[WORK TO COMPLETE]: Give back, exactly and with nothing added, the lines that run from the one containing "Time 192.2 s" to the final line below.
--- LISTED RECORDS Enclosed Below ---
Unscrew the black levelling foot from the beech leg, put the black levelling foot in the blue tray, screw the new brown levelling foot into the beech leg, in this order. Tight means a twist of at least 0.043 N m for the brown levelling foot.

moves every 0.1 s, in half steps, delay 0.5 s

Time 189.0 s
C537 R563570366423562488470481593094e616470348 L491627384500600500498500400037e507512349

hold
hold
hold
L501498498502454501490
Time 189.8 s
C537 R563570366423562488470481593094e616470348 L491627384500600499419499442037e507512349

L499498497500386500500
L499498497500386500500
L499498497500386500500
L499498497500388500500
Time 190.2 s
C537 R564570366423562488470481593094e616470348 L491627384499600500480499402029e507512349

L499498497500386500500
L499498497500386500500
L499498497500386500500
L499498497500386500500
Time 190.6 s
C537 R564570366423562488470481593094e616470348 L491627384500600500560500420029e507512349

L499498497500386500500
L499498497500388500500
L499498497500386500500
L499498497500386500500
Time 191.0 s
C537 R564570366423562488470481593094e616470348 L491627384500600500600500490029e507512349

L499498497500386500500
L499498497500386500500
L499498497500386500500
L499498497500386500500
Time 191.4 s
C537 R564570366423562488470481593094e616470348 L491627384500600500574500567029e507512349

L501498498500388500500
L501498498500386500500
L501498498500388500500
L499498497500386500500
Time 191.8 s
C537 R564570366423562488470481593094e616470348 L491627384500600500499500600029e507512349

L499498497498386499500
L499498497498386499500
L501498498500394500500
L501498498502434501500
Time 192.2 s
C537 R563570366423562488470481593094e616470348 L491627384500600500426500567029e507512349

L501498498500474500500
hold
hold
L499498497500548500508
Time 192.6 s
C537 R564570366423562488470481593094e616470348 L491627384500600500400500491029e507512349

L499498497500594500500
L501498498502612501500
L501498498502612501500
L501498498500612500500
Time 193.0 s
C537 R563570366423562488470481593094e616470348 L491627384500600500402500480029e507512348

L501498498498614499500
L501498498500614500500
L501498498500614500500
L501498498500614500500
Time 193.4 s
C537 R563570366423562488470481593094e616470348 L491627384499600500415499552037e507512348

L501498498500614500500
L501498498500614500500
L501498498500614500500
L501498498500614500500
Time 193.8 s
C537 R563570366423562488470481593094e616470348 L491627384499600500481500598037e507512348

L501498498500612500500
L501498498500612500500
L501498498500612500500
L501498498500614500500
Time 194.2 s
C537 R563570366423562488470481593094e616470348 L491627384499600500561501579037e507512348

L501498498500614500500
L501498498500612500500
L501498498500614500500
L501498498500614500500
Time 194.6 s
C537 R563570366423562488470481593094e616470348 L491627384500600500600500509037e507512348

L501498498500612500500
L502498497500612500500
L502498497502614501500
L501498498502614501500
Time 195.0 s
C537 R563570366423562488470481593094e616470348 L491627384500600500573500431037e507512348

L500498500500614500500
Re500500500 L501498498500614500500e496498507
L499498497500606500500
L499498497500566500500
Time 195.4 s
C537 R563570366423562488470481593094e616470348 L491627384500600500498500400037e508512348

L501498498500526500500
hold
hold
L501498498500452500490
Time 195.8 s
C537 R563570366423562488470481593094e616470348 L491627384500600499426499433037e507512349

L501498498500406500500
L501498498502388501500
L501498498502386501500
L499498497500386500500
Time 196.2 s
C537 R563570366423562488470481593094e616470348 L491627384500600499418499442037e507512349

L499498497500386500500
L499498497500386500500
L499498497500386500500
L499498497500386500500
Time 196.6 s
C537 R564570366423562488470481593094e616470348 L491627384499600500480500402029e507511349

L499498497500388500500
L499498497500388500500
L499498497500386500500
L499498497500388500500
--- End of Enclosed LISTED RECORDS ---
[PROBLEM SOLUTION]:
Time 192.2 s
C537 R563570366423562488470481593094e616470348 L491627384500600500426500567029e507512349

L501498498500474500500
hold
hold
L499498497500548500508
Time 192.6 s
C537 R564570366423562488470481593094e616470348 L491627384500600500400500491029e507512349

L499498497500594500500
L501498498502612501500
L501498498502612501500
L501498498500612500500
Time 193.0 s
C537 R563570366423562488470481593094e616470348 L491627384500600500402500480029e507512348

L501498498498614499500
L501498498500614500500
L501498498500614500500
L501498498500614500500
Time 193.4 s
C537 R563570366423562488470481593094e616470348 L491627384499600500415499552037e507512348

L501498498500614500500
L501498498500614500500
L501498498500614500500
L501498498500614500500
Time 193.8 s
C537 R563570366423562488470481593094e616470348 L491627384499600500481500598037e507512348

L501498498500612500500
L501498498500612500500
L501498498500612500500
L501498498500614500500
Time 194.2 s
C537 R563570366423562488470481593094e616470348 L491627384499600500561501579037e507512348

L501498498500614500500
L501498498500612500500
L501498498500614500500
L501498498500614500500
Time 194.6 s
C537 R563570366423562488470481593094e616470348 L491627384500600500600500509037e507512348

L501498498500612500500
L502498497500612500500
L502498497502614501500
L501498498502614501500
Time 195.0 s
C537 R563570366423562488470481593094e616470348 L491627384500600500573500431037e507512348

L500498500500614500500
Re500500500 L501498498500614500500e496498507
L499498497500606500500
L499498497500566500500
Time 195.4 s
C537 R563570366423562488470481593094e616470348 L491627384500600500498500400037e508512348

L501498498500526500500
hold
hold
L501498498500452500490
Time 195.8 s
C537 R563570366423562488470481593094e616470348 L491627384500600499426499433037e507512349

L501498498500406500500
L501498498502388501500
L501498498502386501500
L499498497500386500500
Time 196.2 s
C537 R563570366423562488470481593094e616470348 L491627384500600499418499442037e507512349

L499498497500386500500
L499498497500386500500
L499498497500386500500
L499498497500386500500
Time 196.6 s
C537 R564570366423562488470481593094e616470348 L491627384499600500480500402029e507511349

L499498497500388500500
L499498497500388500500
L499498497500386500500
L499498497500388500500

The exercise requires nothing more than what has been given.